HIDUPKATOLIK.com – Wanita Katolik Republik Indonesia (WKRI) mengeluarkan pernyataan terbuka dalam rangka Kampanye 16 HAKTP (Hari Anti Kekerasan Terhadap Perempuan) dan Keprihatinan atas Insiden Kekerasan di Kabupaten Sigi, Sulawesi Tengah.

Dalam surat yang ditandatangani oleh Ketua Presidium Dewan Pengurus Pusat Justina Rostiawati pada tanggal 30 November 2020, seluruh jajaran kepengurusan menegaskan bahwa:

  • Wanita Katolik Republik Indonesia tidak menoleransi kekerasan dalam bentuk apa pun dan dimana pun, apalagi kekerasan (berdampak) terhadap perempuan dan anak
  • Wanita Katolik Republik Indonesia mengajak seluruh komponen bangsa untuk merawat Negara Kesatuan
  • Republik Indonesia (NKRI) dan menjamin keberagaman yang merupakan modalitas dan kekayaan besar NKRI
  • Wanita Katolik Republik Indonesia mengingatkan kepada seluruh komponen bangsa agar menjamin teguhnya Pancasila sebagai dasar NKRI untuk mengedepankan musyawarah demi mencapai cita-cita bersama yaitu:kesejahteraan dan keadilan bagi semua
  • Wanita Katolik Republik Indonesia mengajak seluruh komponen bangsa untuk memfokuskan seluruh daya dan upaya membantu pemerintah dalam rangka mencegah dan menanggulangi Pandemik Virus Korona yang telah menjadi keprihatinan seluruh dunia

“Pada kesempatan ini, seluruh jajaran kepengurusan Wanita Katolik RI menyatakan keprihatinan dan belasungkawa kepada keluarga dan kerabat korban insiden di Kabupaten Sigi, Sulawesi Tengah.  Kami percaya TNI dan POLRI, serta aparat hukum dapat mengatasi permasalahan akibat insiden ini. Sebagai warga negara yang siap menjaga NKRI. Mari kita bersama menjaga kedamaian dan keutuhan NKRI, rumah kita bersama,” tutupnya.

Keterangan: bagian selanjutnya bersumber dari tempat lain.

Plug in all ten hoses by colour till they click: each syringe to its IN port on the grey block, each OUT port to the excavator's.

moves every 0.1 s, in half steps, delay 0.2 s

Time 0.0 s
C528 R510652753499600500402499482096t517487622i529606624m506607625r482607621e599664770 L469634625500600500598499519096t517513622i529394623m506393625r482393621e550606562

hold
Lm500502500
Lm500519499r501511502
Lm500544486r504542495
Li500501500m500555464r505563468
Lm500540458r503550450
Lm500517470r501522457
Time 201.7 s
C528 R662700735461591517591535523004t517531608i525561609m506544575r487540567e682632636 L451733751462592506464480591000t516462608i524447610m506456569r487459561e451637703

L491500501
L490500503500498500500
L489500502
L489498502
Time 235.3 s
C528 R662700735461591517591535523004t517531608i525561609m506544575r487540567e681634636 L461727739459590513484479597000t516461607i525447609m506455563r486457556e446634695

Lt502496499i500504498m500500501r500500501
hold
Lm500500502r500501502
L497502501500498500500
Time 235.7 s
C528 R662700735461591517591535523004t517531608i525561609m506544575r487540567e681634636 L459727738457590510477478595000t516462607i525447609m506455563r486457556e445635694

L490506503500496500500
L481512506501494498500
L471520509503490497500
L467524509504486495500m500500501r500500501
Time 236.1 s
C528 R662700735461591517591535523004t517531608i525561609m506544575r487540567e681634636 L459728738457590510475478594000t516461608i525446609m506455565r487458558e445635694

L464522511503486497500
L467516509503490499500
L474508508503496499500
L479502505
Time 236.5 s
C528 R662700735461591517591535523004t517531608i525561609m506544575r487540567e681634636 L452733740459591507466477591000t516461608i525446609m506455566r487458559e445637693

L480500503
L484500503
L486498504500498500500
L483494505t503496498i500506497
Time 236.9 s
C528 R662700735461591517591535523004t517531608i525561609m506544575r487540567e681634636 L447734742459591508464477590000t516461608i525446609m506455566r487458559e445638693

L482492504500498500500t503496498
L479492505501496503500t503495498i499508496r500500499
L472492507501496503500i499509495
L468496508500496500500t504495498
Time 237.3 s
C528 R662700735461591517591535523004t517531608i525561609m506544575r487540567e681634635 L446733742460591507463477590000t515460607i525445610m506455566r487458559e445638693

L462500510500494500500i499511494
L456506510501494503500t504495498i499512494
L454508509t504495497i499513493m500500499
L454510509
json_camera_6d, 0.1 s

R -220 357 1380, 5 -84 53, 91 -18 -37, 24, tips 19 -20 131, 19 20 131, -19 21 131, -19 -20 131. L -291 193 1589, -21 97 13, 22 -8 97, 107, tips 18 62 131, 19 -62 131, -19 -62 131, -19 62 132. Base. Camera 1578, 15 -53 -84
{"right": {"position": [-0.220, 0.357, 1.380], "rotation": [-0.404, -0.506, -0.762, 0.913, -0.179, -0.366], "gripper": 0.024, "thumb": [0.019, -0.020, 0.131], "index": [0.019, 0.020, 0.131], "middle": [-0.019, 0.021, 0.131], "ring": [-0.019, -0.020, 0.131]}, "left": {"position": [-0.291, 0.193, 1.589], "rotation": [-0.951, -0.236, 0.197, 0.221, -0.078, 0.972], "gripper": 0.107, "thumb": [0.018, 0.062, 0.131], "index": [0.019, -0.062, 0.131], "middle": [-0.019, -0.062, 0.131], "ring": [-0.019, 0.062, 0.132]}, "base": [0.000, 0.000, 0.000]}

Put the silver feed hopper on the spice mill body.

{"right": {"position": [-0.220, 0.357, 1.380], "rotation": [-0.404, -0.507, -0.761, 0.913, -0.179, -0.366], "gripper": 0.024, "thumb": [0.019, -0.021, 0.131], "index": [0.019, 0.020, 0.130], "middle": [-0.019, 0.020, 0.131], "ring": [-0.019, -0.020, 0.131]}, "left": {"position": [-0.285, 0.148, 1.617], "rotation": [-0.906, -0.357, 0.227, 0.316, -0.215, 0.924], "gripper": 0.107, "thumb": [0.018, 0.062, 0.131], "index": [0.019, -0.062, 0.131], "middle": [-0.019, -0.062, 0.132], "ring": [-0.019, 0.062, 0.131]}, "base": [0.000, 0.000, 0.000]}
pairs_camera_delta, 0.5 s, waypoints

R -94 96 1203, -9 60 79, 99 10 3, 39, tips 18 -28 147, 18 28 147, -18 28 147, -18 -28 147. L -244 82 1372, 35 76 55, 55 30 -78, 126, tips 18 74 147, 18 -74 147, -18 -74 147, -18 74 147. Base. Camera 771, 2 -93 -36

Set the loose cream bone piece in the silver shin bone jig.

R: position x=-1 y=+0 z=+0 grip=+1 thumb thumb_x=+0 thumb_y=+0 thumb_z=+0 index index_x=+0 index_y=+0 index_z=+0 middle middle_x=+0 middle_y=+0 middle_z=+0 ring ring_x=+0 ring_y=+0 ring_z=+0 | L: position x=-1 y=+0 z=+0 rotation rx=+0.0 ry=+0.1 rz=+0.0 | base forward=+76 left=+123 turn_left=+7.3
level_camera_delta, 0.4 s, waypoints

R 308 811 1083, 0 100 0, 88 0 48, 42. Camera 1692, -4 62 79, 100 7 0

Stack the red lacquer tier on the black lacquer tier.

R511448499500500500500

Seperti yang diberitakan oleh beberapa media, Jumat, 29 November 2020, satu keluarga di Dusun Lepanu, Desa Lemban Tongoa, Kecamatan Palolo, Kabupaten Sigi, Sulawesi Tengah tewas dibunuh. Pelaku diduga dari kelompok teroris. Selain ittu, enam rumah warga dan satu rumah tempat pelayanan umat dibakar.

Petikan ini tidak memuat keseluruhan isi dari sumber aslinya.